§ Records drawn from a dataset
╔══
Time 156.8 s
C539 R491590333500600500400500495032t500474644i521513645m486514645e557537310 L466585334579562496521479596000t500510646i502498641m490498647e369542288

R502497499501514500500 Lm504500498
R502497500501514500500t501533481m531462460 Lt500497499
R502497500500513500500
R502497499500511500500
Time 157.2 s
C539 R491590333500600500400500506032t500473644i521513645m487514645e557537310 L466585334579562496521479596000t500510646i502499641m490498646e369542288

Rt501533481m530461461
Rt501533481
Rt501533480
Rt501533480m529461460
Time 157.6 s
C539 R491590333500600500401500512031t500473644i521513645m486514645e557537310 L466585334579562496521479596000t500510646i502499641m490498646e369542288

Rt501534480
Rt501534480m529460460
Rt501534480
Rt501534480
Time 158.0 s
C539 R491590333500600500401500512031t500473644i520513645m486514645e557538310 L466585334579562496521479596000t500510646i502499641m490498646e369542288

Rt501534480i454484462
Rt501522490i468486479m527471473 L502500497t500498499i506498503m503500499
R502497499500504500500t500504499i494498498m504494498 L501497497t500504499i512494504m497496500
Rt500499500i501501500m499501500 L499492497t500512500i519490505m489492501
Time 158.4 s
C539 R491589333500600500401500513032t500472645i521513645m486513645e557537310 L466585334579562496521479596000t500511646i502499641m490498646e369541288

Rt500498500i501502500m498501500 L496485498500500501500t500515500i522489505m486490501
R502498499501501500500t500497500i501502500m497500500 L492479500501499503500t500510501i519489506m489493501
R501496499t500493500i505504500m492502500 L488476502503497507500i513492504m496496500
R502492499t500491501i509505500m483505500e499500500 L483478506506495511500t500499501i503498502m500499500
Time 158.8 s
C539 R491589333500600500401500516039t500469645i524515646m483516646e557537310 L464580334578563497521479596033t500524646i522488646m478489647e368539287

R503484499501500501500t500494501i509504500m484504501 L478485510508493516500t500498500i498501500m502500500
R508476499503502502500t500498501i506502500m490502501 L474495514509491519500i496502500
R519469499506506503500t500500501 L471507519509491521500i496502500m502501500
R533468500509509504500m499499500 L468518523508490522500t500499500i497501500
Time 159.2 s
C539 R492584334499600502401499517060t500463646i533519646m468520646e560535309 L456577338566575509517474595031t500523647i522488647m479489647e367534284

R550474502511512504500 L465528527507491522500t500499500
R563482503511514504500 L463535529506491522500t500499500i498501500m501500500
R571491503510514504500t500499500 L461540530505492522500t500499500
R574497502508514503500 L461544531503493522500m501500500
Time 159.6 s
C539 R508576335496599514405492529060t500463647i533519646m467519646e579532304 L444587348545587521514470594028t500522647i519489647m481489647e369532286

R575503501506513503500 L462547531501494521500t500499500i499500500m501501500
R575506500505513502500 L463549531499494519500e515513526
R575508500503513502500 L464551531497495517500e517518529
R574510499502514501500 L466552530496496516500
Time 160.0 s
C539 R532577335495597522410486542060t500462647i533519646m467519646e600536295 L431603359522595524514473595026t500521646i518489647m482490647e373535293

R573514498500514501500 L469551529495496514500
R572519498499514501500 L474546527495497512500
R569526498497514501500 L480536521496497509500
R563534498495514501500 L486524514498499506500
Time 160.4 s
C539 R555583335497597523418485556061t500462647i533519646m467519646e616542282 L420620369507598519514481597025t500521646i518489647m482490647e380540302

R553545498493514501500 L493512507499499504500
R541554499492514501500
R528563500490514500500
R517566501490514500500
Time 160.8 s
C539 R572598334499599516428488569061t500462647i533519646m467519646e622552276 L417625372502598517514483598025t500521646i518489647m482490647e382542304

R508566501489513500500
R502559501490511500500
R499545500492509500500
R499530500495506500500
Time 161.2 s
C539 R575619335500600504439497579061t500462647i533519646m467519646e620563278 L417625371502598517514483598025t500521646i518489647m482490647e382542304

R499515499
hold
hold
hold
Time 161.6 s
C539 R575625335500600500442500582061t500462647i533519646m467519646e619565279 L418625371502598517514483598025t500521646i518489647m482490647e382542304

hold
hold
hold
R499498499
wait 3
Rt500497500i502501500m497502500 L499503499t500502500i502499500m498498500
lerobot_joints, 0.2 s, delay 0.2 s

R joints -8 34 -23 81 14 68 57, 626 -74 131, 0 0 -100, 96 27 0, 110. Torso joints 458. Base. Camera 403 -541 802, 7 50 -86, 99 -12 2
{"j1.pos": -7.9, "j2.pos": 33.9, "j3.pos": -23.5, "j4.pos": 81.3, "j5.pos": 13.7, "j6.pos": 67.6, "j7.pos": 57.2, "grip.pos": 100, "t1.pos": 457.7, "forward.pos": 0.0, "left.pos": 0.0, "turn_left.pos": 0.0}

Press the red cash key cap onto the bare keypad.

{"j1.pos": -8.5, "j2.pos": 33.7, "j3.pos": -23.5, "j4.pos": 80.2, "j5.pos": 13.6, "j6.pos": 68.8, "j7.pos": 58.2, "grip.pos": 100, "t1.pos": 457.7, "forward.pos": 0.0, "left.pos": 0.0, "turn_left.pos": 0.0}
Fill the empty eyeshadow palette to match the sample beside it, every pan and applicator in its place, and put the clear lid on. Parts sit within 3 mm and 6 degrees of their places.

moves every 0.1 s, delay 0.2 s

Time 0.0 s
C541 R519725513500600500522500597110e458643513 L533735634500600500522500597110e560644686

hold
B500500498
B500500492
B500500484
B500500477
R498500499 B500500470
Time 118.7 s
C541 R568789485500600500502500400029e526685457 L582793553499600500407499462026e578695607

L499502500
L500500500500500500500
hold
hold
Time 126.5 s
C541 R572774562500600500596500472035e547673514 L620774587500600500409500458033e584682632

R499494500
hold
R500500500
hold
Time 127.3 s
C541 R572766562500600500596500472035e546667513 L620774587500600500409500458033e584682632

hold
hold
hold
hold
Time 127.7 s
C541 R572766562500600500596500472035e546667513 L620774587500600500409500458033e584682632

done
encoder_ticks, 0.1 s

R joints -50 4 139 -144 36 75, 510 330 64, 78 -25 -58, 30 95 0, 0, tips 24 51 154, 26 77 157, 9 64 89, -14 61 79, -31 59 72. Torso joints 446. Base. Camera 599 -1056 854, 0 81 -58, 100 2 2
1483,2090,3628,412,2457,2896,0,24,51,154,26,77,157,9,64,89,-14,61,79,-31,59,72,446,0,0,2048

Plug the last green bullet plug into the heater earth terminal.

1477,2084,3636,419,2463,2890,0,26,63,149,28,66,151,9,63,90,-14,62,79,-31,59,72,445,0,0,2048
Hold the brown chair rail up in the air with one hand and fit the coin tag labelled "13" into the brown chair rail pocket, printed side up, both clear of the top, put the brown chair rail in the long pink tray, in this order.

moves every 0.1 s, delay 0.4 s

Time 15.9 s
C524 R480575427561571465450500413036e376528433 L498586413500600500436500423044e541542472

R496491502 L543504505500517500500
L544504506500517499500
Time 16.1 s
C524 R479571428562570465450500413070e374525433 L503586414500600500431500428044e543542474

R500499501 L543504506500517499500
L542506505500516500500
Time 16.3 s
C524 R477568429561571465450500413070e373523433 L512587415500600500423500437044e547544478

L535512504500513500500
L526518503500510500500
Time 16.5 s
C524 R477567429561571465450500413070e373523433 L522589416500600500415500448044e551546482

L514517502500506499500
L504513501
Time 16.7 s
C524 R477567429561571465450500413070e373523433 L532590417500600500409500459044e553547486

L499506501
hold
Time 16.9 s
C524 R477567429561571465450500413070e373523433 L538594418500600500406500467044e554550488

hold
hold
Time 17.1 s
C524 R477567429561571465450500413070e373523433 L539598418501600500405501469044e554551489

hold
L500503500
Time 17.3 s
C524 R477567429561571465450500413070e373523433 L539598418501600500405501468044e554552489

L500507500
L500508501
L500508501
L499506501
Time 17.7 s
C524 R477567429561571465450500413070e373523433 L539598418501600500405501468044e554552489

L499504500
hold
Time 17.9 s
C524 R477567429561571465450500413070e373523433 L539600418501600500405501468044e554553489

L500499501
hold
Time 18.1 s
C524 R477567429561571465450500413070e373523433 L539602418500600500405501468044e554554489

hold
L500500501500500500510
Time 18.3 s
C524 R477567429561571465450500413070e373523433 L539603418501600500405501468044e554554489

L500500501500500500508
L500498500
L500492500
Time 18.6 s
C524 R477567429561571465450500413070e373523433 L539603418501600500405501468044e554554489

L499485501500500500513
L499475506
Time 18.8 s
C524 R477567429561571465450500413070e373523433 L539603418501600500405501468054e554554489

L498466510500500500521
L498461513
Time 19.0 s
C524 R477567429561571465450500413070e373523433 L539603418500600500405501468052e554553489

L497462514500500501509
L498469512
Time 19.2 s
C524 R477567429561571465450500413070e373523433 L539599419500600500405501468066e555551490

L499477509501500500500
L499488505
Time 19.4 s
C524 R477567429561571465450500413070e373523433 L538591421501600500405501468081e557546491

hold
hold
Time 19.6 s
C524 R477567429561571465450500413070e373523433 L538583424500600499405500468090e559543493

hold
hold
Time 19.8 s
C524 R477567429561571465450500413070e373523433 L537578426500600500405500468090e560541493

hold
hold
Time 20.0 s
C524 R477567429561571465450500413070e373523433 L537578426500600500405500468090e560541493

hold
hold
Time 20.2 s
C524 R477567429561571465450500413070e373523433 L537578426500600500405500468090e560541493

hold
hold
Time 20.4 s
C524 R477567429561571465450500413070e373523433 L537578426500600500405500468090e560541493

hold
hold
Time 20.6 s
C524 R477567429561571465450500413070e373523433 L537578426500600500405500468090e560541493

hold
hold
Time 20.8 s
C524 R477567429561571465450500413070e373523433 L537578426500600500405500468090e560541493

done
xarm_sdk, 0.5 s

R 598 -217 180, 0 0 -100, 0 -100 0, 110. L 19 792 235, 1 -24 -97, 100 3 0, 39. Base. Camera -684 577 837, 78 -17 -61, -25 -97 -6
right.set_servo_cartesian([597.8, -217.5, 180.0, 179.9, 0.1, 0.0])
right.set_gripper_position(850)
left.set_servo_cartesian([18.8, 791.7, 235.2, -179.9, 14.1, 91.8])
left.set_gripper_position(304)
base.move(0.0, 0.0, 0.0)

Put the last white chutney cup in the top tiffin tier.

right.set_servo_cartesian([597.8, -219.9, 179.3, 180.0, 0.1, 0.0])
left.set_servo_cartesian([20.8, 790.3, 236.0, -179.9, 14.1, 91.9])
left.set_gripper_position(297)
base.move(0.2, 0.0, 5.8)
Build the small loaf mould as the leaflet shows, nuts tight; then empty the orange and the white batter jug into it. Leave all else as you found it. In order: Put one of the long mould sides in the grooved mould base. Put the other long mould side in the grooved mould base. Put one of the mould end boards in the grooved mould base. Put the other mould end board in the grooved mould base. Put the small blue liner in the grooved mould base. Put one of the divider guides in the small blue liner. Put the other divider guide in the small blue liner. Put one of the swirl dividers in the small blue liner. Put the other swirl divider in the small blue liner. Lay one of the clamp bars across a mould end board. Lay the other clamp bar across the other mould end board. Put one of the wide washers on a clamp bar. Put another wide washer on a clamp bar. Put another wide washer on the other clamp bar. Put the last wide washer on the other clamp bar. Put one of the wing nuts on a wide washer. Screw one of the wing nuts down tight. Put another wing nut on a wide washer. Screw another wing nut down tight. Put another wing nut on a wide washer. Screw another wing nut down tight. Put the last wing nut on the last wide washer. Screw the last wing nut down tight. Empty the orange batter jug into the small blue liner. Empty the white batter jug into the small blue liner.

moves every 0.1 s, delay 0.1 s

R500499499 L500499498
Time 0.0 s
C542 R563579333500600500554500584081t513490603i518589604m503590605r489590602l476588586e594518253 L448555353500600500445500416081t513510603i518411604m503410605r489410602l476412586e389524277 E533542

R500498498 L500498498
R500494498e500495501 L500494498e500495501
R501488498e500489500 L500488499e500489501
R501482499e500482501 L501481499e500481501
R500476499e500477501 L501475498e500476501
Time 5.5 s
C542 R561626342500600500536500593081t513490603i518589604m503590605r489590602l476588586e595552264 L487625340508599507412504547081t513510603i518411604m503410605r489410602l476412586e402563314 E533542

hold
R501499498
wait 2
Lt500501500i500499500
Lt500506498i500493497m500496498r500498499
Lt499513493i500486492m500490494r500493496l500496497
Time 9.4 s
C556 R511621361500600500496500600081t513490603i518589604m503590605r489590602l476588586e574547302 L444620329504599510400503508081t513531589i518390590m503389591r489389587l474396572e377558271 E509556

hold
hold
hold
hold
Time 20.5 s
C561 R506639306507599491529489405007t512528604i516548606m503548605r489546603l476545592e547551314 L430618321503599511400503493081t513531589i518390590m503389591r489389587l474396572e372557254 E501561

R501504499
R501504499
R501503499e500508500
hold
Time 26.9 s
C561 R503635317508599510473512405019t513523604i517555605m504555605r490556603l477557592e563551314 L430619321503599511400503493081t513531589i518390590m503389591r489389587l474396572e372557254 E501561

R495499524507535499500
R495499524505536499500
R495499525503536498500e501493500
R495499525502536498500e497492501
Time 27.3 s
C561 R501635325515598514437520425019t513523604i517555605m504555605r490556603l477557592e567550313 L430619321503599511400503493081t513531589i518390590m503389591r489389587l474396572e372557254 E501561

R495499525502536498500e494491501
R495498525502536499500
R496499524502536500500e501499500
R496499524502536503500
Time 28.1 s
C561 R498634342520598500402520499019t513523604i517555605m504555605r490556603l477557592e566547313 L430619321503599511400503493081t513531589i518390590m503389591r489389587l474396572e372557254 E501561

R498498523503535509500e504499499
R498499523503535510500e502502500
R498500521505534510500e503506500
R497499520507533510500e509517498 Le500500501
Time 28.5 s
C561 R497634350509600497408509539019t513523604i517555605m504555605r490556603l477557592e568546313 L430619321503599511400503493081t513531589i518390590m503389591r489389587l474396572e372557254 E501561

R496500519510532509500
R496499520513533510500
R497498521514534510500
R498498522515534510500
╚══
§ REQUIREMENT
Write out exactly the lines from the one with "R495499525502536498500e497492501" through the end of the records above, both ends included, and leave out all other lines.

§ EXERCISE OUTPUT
R495499525502536498500e497492501
Time 27.3 s
C561 R501635325515598514437520425019t513523604i517555605m504555605r490556603l477557592e567550313 L430619321503599511400503493081t513531589i518390590m503389591r489389587l474396572e372557254 E501561

R495499525502536498500e494491501
R495498525502536499500
R496499524502536500500e501499500
R496499524502536503500
Time 28.1 s
C561 R498634342520598500402520499019t513523604i517555605m504555605r490556603l477557592e566547313 L430619321503599511400503493081t513531589i518390590m503389591r489389587l474396572e372557254 E501561

R498498523503535509500e504499499
R498499523503535510500e502502500
R498500521505534510500e503506500
R497499520507533510500e509517498 Le500500501
Time 28.5 s
C561 R497634350509600497408509539019t513523604i517555605m504555605r490556603l477557592e568546313 L430619321503599511400503493081t513531589i518390590m503389591r489389587l474396572e372557254 E501561

R496500519510532509500
R496499520513533510500
R497498521514534510500
R498498522515534510500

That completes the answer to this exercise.